Don’t be alarmed. In my case, I’m only talking 10 lbs. And my doctor said putting on just 5 of those 10 lbs. would be sufficient to get me back in fighting form. (So to speak.)
I’m doing this my own way. I eat when I’m hungry. Doesn’t matter if it’s not meal time. If the stomach rumbles – it’s fed. And I’m eating “right.” (Okay, there’s some junk food going down too but, hey, when will such an opportunity come again?)
It’s a slow process with a few setbacks but I’m doing it….
To the people who see me and say, “Wow, you’ve lost weight – you’re looking good!” – this does not help me in my mission. Fortunately, I possess the smarts to know better.

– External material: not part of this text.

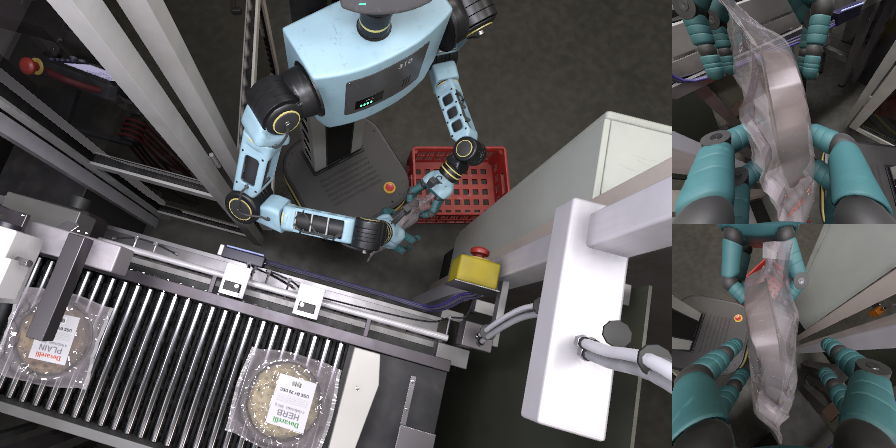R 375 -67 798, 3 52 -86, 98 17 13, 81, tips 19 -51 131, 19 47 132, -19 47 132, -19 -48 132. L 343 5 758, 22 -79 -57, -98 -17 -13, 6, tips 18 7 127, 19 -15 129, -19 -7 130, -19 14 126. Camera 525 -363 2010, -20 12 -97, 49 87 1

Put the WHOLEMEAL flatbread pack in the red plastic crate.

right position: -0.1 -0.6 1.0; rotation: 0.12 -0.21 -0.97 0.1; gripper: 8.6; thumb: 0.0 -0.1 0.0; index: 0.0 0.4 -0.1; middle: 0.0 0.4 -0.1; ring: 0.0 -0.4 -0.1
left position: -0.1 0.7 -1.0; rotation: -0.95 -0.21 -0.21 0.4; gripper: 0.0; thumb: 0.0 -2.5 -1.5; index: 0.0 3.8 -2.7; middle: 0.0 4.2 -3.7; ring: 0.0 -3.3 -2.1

I’m not about to be swayed by the thought that “less” looks good. I know what feels right for my body. I know what weight gives me the necessary energy and stamina to put in a good day.
I hate clothes shopping. Yesterday I had to. I need some clothes that fit. What was particularly depressing about this outing and the (few) purchases I made is knowing that in a matter of months (gut willing) these new clothes will no longer fit. (And, no, I did not buy a bikini…)
Who once said, “You can never be too rich or too thin?”
Rich would be nice (within limits) but, yeah, you can be too thin.